Bunbury boatbuilder Jim MacDonald built about half a dozen of L. Francis Herreshoff’s famous cruising and racing H-28 yachts in the 1950s. At the time the H-28, which L. Francis had designed in the early 1940s, was one of the most popular yachts in Australia.
It could be cruised anywhere, it was quick around the buoys in everything from a zephyr to a gale, and its lines were beautiful. Herreshoff said he wanted to design a yacht that combined “grace of line, stability and sea kindliness” It would be, he said, a cruising ketch for the man who has only limited time to sail and who “must report to the office without fail on Monday morning”. Dozens of H-28s were built by do-it-yourselfers around the world and hundreds more by professional boat yards such as that run by Jim McDonald in the pretty town of Bunbury, south of Perth.
While McDonald was working on this yacht, acclaimed Australian film maker Charles Chauvel was working on the first full-length colour feature film made in Australia.

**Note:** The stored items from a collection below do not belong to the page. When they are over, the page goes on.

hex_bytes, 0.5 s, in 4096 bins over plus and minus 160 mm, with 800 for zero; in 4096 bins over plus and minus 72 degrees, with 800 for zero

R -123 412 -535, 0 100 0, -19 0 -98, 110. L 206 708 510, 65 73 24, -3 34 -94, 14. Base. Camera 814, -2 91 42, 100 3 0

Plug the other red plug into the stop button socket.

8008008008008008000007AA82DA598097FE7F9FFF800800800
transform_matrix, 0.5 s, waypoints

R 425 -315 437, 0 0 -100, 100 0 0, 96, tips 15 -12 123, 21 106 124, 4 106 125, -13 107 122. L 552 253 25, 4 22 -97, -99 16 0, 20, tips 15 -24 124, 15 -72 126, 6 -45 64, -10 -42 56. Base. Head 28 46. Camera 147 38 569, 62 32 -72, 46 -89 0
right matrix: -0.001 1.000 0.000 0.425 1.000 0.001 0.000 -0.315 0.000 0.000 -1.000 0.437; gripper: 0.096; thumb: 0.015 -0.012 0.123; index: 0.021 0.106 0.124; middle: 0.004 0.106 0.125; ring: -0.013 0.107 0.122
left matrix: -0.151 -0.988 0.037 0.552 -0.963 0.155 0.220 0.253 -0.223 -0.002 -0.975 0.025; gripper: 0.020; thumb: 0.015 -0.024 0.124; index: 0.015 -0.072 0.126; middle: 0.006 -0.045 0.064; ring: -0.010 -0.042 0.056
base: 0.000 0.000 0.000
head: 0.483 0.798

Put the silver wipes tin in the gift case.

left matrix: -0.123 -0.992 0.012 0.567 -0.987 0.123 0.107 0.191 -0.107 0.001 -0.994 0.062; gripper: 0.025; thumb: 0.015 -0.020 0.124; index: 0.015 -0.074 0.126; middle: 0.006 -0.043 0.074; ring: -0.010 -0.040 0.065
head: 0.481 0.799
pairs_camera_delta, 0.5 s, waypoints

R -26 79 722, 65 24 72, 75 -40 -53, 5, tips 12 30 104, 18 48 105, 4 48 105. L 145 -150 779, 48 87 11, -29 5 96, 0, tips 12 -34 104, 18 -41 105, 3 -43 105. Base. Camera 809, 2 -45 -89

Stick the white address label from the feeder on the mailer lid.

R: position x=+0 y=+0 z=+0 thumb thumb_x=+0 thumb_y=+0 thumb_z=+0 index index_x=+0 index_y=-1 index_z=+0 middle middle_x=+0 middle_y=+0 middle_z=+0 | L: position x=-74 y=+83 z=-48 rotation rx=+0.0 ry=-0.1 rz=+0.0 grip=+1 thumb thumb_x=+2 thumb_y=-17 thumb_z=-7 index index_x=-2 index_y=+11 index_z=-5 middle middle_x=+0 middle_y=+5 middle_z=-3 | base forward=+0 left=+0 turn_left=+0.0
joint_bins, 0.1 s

The film, called Jedda after the lead character played by Ngarla Kunoth, was a huge hit when it was released. MacDonald launched this yacht in1959, named her Jedda, and so she still is today.

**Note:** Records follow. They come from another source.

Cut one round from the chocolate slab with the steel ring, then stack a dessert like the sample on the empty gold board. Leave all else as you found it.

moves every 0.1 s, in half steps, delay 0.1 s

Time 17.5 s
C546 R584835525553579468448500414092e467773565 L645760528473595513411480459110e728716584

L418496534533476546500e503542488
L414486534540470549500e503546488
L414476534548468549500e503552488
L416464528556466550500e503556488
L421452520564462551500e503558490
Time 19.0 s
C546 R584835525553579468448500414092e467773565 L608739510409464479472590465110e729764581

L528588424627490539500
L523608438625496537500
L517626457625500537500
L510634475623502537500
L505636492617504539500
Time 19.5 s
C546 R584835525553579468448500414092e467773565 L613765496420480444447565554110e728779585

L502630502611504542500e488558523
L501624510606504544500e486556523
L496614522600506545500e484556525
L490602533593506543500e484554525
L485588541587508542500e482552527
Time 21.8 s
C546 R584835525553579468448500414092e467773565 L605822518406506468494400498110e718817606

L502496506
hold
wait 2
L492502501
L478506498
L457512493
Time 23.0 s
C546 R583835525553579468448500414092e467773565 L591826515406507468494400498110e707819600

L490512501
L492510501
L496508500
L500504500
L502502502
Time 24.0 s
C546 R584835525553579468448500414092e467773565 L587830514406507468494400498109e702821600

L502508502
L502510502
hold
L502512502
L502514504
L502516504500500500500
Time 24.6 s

Retired South Australian sailor Tony Gerlach, and a syndicate comprised of two of his mates and their three wives, became the fifth owners of Jedda when they bought her from a bloke who had brought the sloop with him to Adelaide from Perth a few years before.

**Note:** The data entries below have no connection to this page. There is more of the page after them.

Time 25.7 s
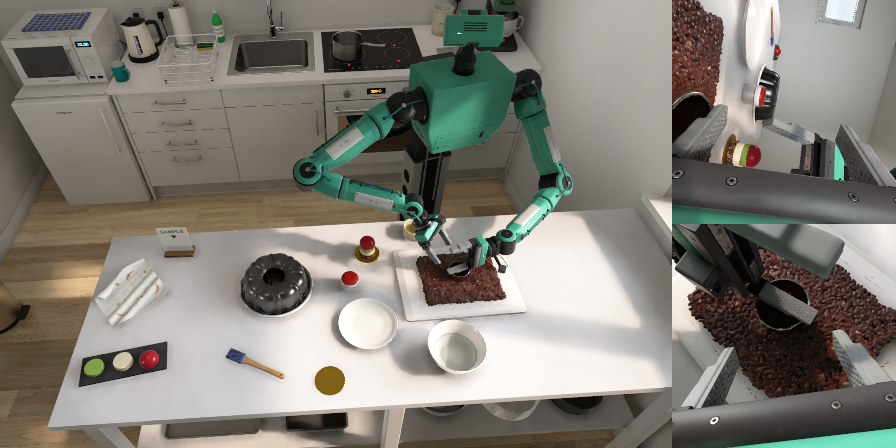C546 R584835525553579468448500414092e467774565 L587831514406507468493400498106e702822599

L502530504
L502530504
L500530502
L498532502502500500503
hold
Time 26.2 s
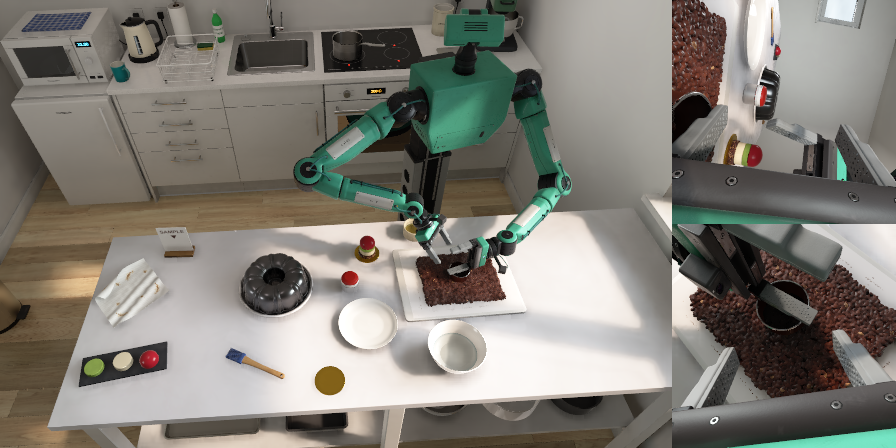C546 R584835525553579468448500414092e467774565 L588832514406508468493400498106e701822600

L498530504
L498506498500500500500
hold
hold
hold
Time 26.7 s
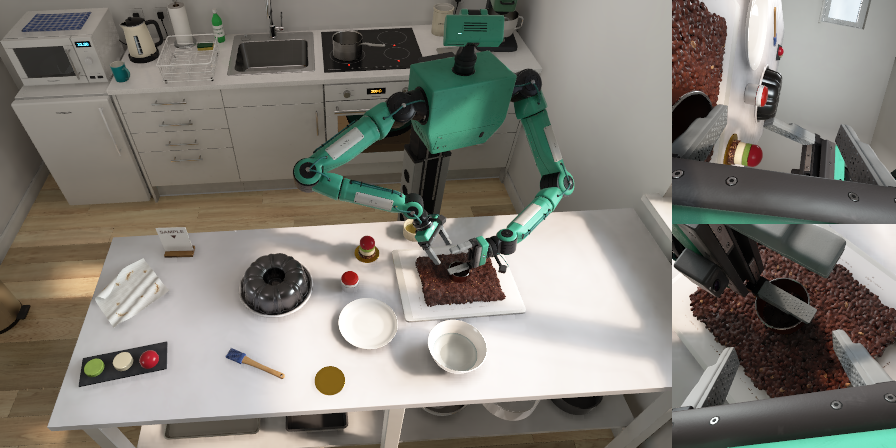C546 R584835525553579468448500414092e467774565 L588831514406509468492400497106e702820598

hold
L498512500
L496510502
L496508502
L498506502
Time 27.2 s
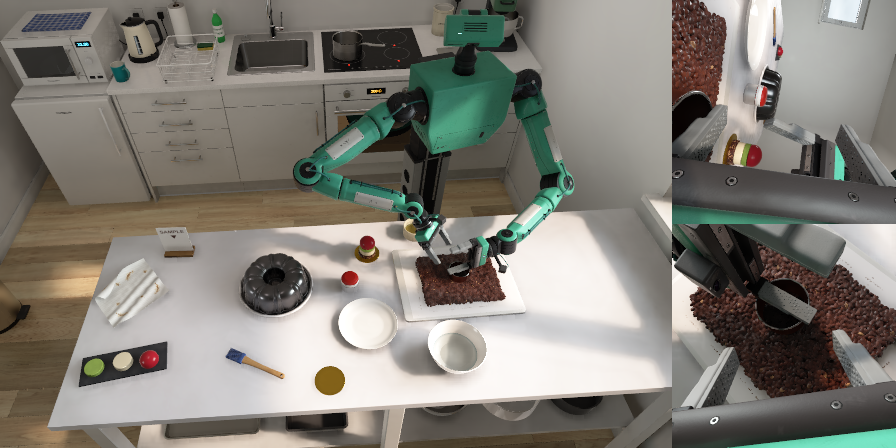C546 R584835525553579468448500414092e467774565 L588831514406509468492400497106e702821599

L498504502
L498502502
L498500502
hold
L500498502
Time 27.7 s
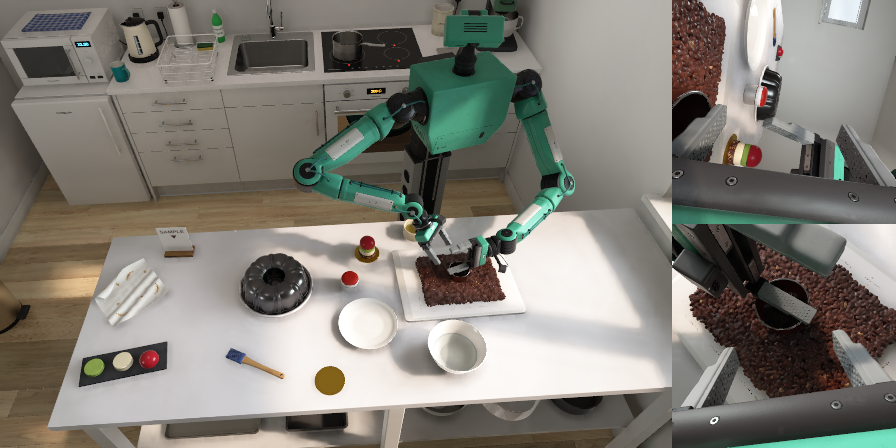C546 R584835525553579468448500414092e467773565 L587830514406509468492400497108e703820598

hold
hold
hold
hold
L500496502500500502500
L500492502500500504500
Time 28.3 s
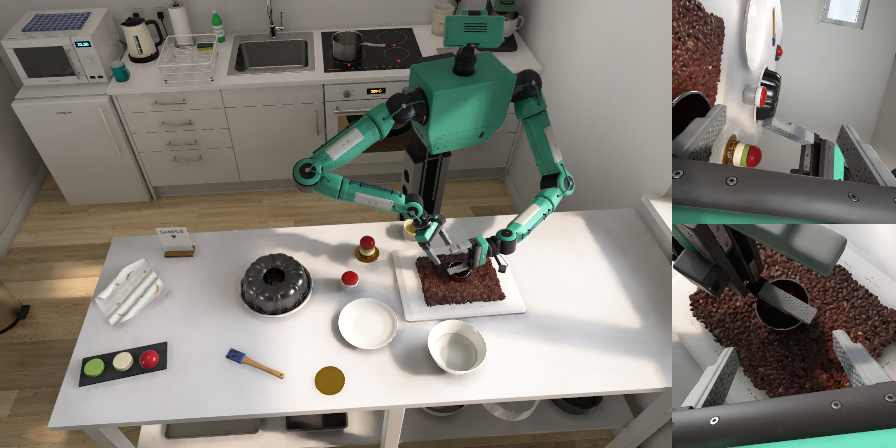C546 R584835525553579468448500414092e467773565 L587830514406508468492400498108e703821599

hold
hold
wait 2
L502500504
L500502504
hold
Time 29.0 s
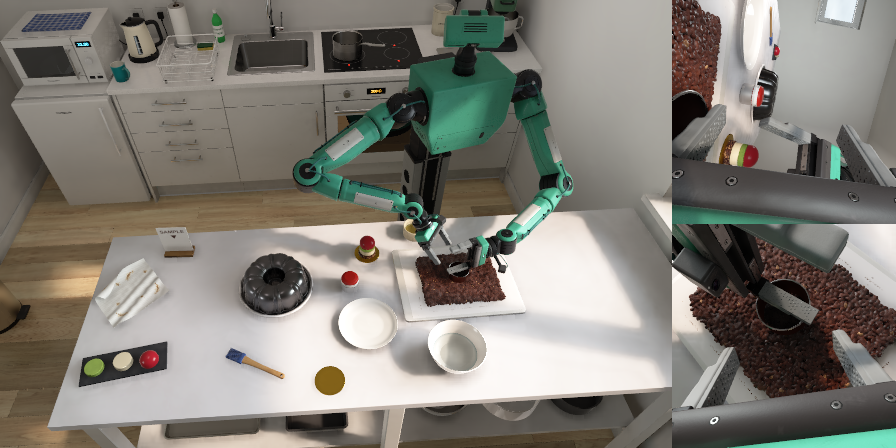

In Perth the yacht, rigged as a Bermudian sloop rather than the ketch Herreshoff originally designed, had been used by all her previous owners for racing and an occasional bit of coastal cruising.
MacDonald had built the hull of 32mm Karri that was carvel planked. Her full-length cast-iron keel was filled with lead ingots and she displaced three and a half tonnes.
David Baskett brought the boat to Melbourne from Adelaide. A self draining cockpit was fitted and her timber and her mast restored by Ferdi Darley.